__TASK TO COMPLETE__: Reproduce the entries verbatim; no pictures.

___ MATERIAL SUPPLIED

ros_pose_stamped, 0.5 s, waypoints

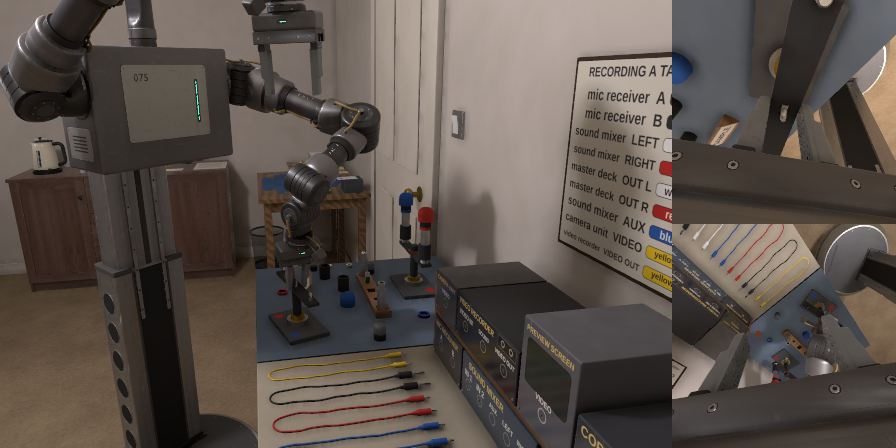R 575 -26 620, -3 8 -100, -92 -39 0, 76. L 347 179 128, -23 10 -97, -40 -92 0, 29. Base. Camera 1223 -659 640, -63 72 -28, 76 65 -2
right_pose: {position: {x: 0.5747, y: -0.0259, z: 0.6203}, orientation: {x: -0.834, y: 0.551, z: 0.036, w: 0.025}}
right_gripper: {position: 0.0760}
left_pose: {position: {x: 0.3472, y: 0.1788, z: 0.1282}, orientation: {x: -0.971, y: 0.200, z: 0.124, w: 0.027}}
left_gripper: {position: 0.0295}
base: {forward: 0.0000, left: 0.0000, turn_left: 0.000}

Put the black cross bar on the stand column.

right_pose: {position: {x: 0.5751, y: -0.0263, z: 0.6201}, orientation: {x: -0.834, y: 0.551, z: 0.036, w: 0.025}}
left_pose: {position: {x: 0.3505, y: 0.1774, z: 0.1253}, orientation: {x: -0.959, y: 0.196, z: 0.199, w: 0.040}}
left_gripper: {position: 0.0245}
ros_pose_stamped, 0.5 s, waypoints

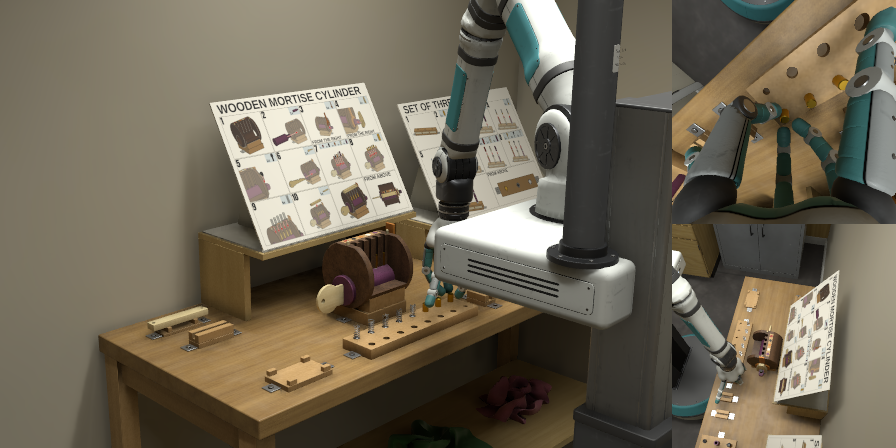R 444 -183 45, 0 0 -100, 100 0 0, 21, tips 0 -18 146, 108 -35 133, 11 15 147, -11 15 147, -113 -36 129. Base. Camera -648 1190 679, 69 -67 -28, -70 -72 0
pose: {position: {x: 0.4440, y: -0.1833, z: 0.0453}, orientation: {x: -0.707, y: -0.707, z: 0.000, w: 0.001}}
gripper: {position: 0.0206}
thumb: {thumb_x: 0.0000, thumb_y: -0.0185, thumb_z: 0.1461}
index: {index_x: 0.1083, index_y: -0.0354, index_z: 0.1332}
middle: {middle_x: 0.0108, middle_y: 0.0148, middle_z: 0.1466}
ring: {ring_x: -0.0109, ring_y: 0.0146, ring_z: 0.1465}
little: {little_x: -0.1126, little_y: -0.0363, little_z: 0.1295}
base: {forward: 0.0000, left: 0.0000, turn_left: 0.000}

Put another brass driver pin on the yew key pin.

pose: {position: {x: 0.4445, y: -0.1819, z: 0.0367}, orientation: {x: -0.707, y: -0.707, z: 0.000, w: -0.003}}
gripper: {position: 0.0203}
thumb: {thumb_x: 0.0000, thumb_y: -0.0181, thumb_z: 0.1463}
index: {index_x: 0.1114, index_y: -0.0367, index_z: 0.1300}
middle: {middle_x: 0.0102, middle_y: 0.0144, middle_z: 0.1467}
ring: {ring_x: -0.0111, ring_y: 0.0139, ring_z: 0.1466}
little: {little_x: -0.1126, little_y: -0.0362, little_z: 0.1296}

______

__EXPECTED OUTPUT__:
ros_pose_stamped, 0.5 s, waypoints

R 575 -26 620, -3 8 -100, -92 -39 0, 76. L 347 179 128, -23 10 -97, -40 -92 0, 29. Base. Camera 1223 -659 640, -63 72 -28, 76 65 -2
right_pose: {position: {x: 0.5747, y: -0.0259, z: 0.6203}, orientation: {x: -0.834, y: 0.551, z: 0.036, w: 0.025}}
right_gripper: {position: 0.0760}
left_pose: {position: {x: 0.3472, y: 0.1788, z: 0.1282}, orientation: {x: -0.971, y: 0.200, z: 0.124, w: 0.027}}
left_gripper: {position: 0.0295}
base: {forward: 0.0000, left: 0.0000, turn_left: 0.000}

Put the black cross bar on the stand column.

right_pose: {position: {x: 0.5751, y: -0.0263, z: 0.6201}, orientation: {x: -0.834, y: 0.551, z: 0.036, w: 0.025}}
left_pose: {position: {x: 0.3505, y: 0.1774, z: 0.1253}, orientation: {x: -0.959, y: 0.196, z: 0.199, w: 0.040}}
left_gripper: {position: 0.0245}
ros_pose_stamped, 0.5 s, waypoints

R 444 -183 45, 0 0 -100, 100 0 0, 21, tips 0 -18 146, 108 -35 133, 11 15 147, -11 15 147, -113 -36 129. Base. Camera -648 1190 679, 69 -67 -28, -70 -72 0
pose: {position: {x: 0.4440, y: -0.1833, z: 0.0453}, orientation: {x: -0.707, y: -0.707, z: 0.000, w: 0.001}}
gripper: {position: 0.0206}
thumb: {thumb_x: 0.0000, thumb_y: -0.0185, thumb_z: 0.1461}
index: {index_x: 0.1083, index_y: -0.0354, index_z: 0.1332}
middle: {middle_x: 0.0108, middle_y: 0.0148, middle_z: 0.1466}
ring: {ring_x: -0.0109, ring_y: 0.0146, ring_z: 0.1465}
little: {little_x: -0.1126, little_y: -0.0363, little_z: 0.1295}
base: {forward: 0.0000, left: 0.0000, turn_left: 0.000}

Put another brass driver pin on the yew key pin.

pose: {position: {x: 0.4445, y: -0.1819, z: 0.0367}, orientation: {x: -0.707, y: -0.707, z: 0.000, w: -0.003}}
gripper: {position: 0.0203}
thumb: {thumb_x: 0.0000, thumb_y: -0.0181, thumb_z: 0.1463}
index: {index_x: 0.1114, index_y: -0.0367, index_z: 0.1300}
middle: {middle_x: 0.0102, middle_y: 0.0144, middle_z: 0.1467}
ring: {ring_x: -0.0111, ring_y: 0.0139, ring_z: 0.1466}
little: {little_x: -0.1126, little_y: -0.0362, little_z: 0.1296}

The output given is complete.